By Jonathan Corbet
November 30, 2010
Tracepoints are small hooks placed into kernel code; when they are enabled,
they can generate event information which can be consumed through the
ftrace or perf interfaces. These tracepoints are defined via the decidedly
gnarly
TRACE_EVENT() macro which Steven Rostedt nicely
described in detail for LWN earlier this
year. As kernel developers add more tracepoints to the kernel, they are
occasionally finding things which can be improved. One of those seems
relatively simple: what if a tracepoint should only fire some of the time?
Arjan van de Ven recently posted a patch adding
a tracepoint to __mark_inode_dirty(), a function called deep
within the virtual filesystem layer to, surprisingly, mark an inode as
being dirty. Arjan's purpose is to figure out which processes are causing
files to have dirty contents; that will allow tools like PowerTop to tell
laptop users which process is causing their disk to spin up. The only
problem is that some calls to __mark_inode_dirty() are essentially
noise from this point of view; they happen, for example, when an inode is
first created or is being freed. Tracing those calls could create a stream
of useless events which would have to be filtered out by PowerTop, causing
PowerTop itself to require more power. So it is preferable to avoid
creating those events in the first place if possible.

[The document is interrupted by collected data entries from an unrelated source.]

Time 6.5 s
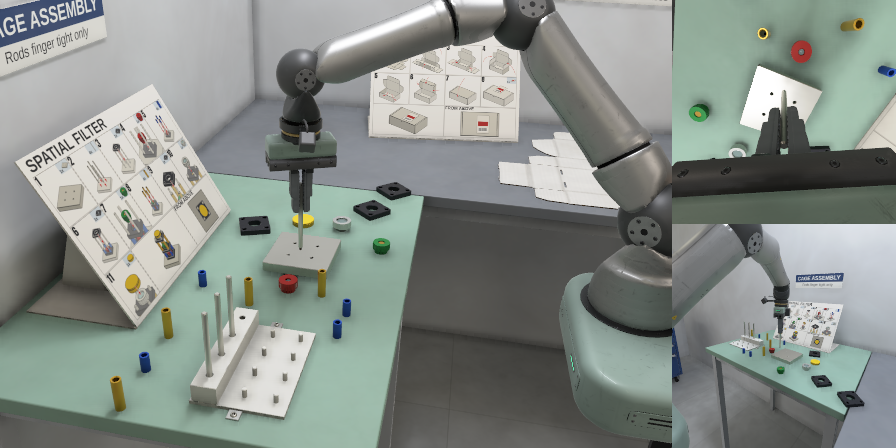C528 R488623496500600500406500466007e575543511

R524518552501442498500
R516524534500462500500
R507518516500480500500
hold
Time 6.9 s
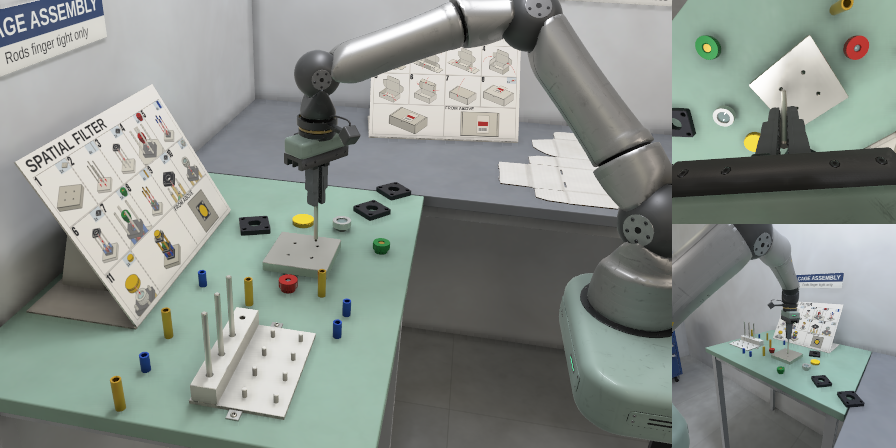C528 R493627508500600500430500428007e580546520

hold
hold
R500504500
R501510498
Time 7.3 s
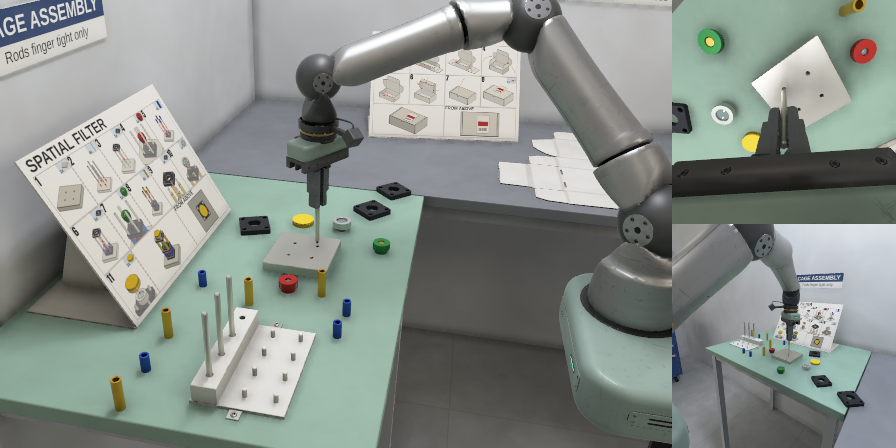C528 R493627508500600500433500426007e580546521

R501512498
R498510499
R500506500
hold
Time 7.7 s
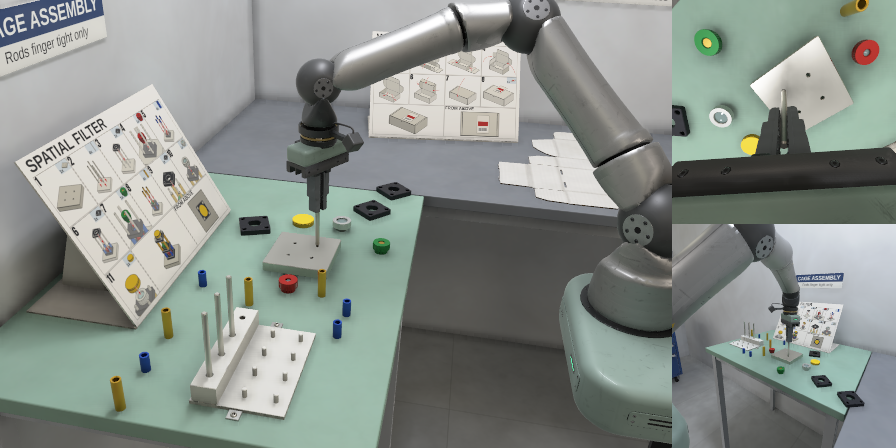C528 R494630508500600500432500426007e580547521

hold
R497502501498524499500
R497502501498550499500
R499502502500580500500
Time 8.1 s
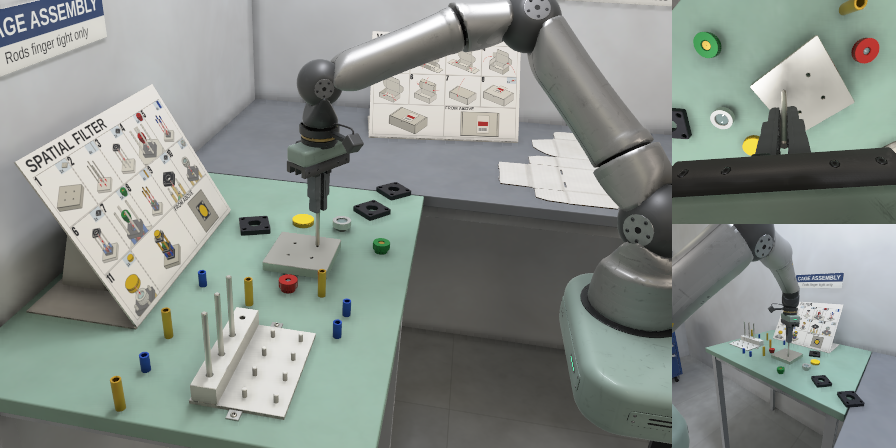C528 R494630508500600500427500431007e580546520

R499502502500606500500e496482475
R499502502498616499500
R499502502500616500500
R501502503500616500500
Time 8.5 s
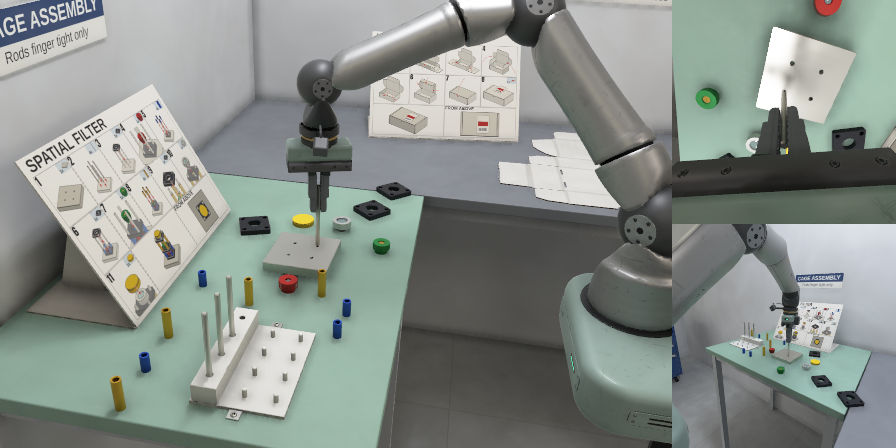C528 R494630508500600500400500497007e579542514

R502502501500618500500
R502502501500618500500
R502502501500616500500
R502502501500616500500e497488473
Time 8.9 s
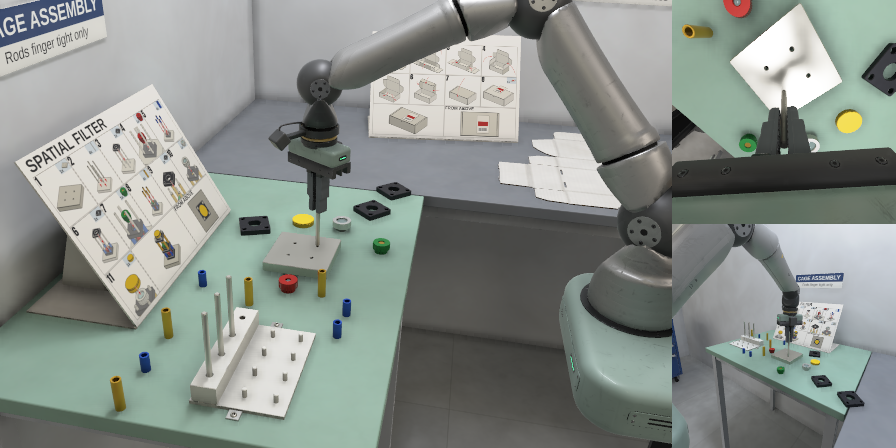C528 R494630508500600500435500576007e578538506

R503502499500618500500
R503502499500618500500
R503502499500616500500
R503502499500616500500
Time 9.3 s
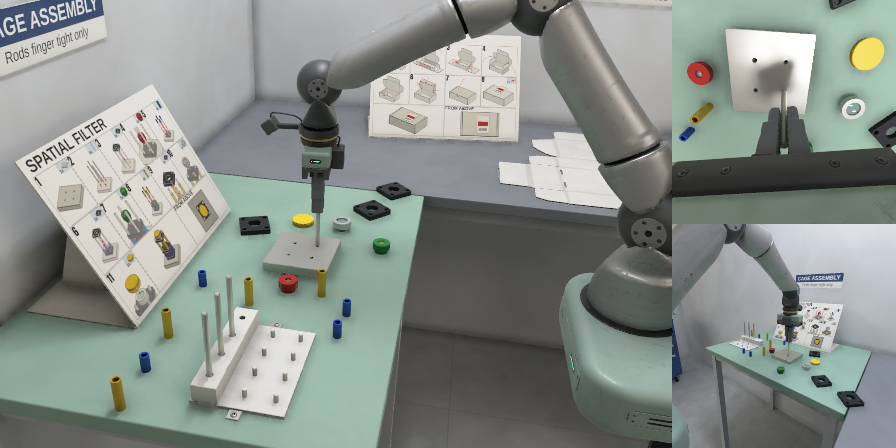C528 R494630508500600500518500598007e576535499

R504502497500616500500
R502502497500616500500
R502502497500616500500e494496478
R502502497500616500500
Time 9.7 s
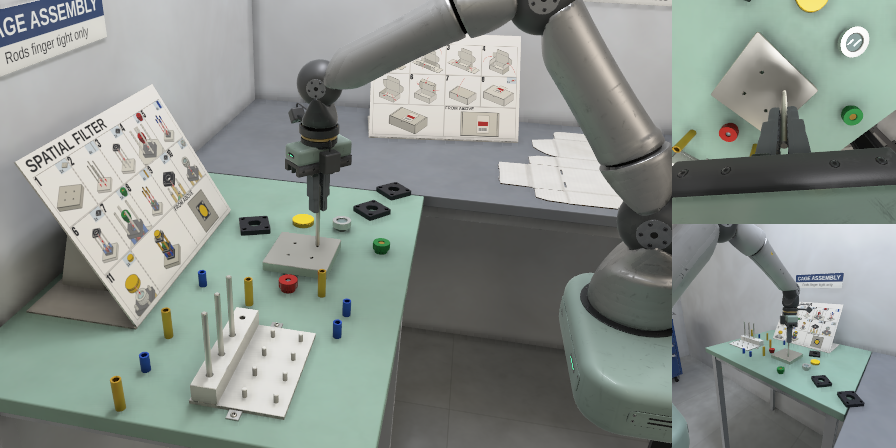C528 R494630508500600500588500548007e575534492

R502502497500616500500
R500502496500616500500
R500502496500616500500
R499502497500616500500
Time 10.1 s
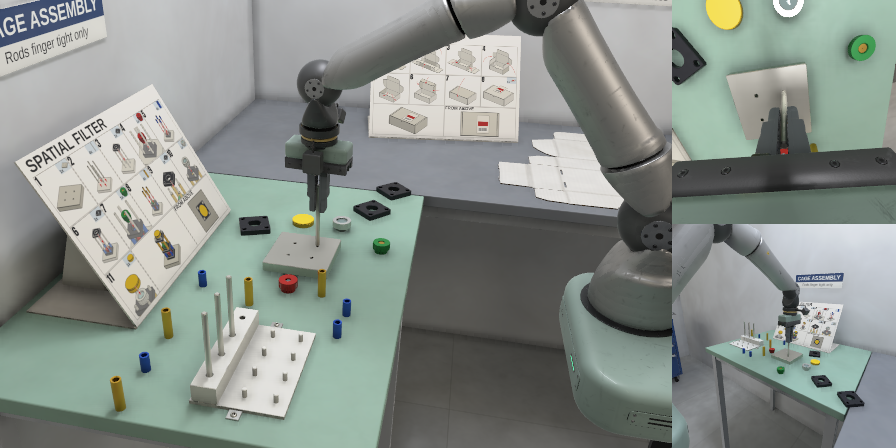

For that reason, Arjan made the call to the tracepoint be
conditional:
if (flags & (I_DIRTY_SYNC | I_DIRTY_DATASYNC | I_DIRTY_PAGES))
trace_writeback_inode_dirty(inode, flags);
This code works in that it causes the tracepoint to be "hit" only when an
application has actually done something to dirty an inode.
The VFS developers seem to have no objection to this tracepoint being
added; the resulting information can be useful. But they didn't like the
conditional nature of it. Part of the problem is that tracepoints are
supposed to keep a low profile; developers want to be able to ignore them
most of the time. Expanding a tracepoint to two lines and an if
statement rather defeats that goal. But tracepoints are also supposed to
not affect execution time. They have been carefully coded to impose almost
no overhead when they are not enabled (which is most of the time); with
techniques like jump label, that overhead
can be reduced even further. But that if statement, being outside
of the tracepoint altogether, will always be executed regardless of whether
the tracepoint is currently enabled or not. Multiply that test-and-jump
across millions of calls to __mark_inode_dirty() on each of
millions of machines, and the extra CPU cycles start to add up.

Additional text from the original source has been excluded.